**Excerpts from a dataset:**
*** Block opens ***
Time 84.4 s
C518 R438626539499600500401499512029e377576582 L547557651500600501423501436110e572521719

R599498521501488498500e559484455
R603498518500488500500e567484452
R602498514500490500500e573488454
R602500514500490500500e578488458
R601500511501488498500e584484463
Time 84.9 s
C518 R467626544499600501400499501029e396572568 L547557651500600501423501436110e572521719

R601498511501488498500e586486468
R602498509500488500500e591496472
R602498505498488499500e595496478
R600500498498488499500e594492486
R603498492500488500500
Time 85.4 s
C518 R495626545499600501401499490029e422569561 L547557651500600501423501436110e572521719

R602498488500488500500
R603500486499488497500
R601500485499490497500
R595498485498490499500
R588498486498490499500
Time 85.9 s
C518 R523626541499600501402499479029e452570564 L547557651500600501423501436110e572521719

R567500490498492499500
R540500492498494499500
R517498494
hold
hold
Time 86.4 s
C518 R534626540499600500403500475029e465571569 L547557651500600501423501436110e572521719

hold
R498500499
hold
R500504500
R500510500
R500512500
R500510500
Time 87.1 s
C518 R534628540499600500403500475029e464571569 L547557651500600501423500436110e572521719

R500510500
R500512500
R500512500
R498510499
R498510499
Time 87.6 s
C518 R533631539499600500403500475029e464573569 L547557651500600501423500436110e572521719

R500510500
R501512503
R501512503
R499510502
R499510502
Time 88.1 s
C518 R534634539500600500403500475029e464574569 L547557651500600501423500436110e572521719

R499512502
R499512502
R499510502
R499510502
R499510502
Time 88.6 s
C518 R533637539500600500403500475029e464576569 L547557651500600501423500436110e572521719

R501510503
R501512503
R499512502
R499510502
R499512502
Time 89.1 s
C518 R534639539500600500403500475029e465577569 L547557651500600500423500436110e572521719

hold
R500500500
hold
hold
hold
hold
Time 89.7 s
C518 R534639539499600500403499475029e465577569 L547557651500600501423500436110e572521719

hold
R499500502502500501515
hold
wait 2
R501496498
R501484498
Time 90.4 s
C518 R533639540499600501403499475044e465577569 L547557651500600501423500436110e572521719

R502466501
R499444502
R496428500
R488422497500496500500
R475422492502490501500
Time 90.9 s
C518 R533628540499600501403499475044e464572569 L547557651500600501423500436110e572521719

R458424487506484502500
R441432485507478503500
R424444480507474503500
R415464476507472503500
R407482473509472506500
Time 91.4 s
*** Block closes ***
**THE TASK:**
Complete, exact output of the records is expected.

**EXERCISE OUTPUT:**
Time 84.4 s
C518 R438626539499600500401499512029e377576582 L547557651500600501423501436110e572521719

R599498521501488498500e559484455
R603498518500488500500e567484452
R602498514500490500500e573488454
R602500514500490500500e578488458
R601500511501488498500e584484463
Time 84.9 s
C518 R467626544499600501400499501029e396572568 L547557651500600501423501436110e572521719

R601498511501488498500e586486468
R602498509500488500500e591496472
R602498505498488499500e595496478
R600500498498488499500e594492486
R603498492500488500500
Time 85.4 s
C518 R495626545499600501401499490029e422569561 L547557651500600501423501436110e572521719

R602498488500488500500
R603500486499488497500
R601500485499490497500
R595498485498490499500
R588498486498490499500
Time 85.9 s
C518 R523626541499600501402499479029e452570564 L547557651500600501423501436110e572521719

R567500490498492499500
R540500492498494499500
R517498494
hold
hold
Time 86.4 s
C518 R534626540499600500403500475029e465571569 L547557651500600501423501436110e572521719

hold
R498500499
hold
R500504500
R500510500
R500512500
R500510500
Time 87.1 s
C518 R534628540499600500403500475029e464571569 L547557651500600501423500436110e572521719

R500510500
R500512500
R500512500
R498510499
R498510499
Time 87.6 s
C518 R533631539499600500403500475029e464573569 L547557651500600501423500436110e572521719

R500510500
R501512503
R501512503
R499510502
R499510502
Time 88.1 s
C518 R534634539500600500403500475029e464574569 L547557651500600501423500436110e572521719

R499512502
R499512502
R499510502
R499510502
R499510502
Time 88.6 s
C518 R533637539500600500403500475029e464576569 L547557651500600501423500436110e572521719

R501510503
R501512503
R499512502
R499510502
R499512502
Time 89.1 s
C518 R534639539500600500403500475029e465577569 L547557651500600500423500436110e572521719

hold
R500500500
hold
hold
hold
hold
Time 89.7 s
C518 R534639539499600500403499475029e465577569 L547557651500600501423500436110e572521719

hold
R499500502502500501515
hold
wait 2
R501496498
R501484498
Time 90.4 s
C518 R533639540499600501403499475044e465577569 L547557651500600501423500436110e572521719

R502466501
R499444502
R496428500
R488422497500496500500
R475422492502490501500
Time 90.9 s
C518 R533628540499600501403499475044e464572569 L547557651500600501423500436110e572521719

R458424487506484502500
R441432485507478503500
R424444480507474503500
R415464476507472503500
R407482473509472506500
Time 91.4 s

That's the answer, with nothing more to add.